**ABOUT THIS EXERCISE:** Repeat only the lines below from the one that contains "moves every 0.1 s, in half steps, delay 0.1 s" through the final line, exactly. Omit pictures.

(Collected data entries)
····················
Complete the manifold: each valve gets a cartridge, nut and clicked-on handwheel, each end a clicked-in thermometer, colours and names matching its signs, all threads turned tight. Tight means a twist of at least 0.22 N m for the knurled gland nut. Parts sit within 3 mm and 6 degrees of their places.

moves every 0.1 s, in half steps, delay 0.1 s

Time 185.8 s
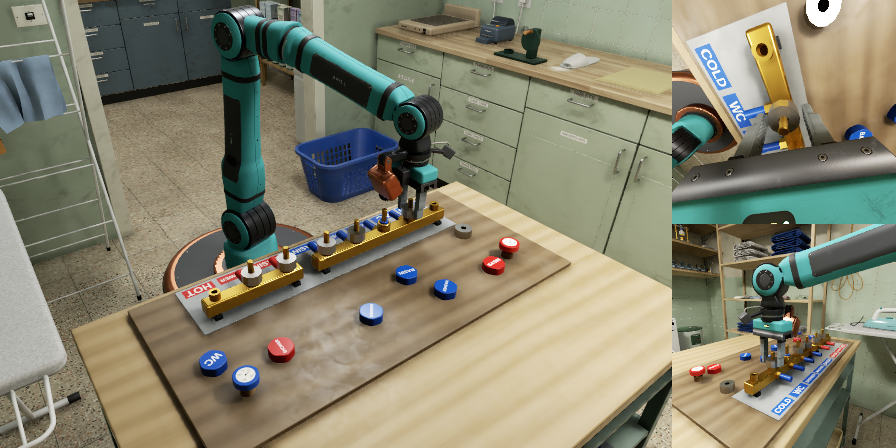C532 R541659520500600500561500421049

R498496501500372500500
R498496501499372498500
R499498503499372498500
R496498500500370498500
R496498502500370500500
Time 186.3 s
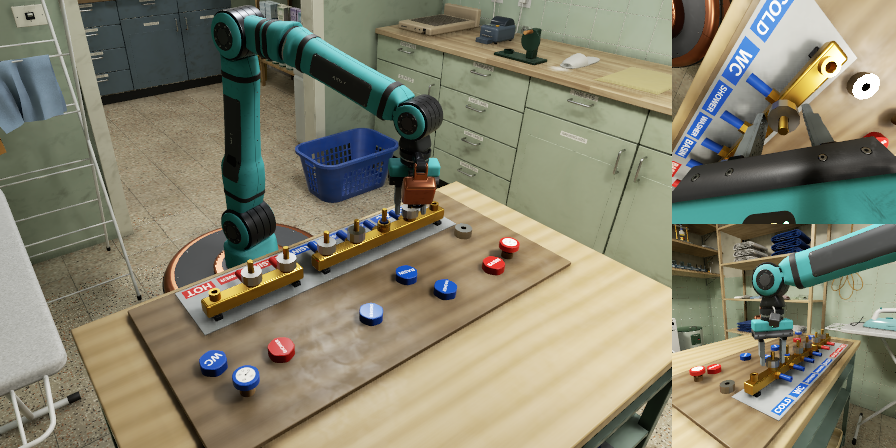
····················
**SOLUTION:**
moves every 0.1 s, in half steps, delay 0.1 s

Time 185.8 s
C532 R541659520500600500561500421049

R498496501500372500500
R498496501499372498500
R499498503499372498500
R496498500500370498500
R496498502500370500500
Time 186.3 s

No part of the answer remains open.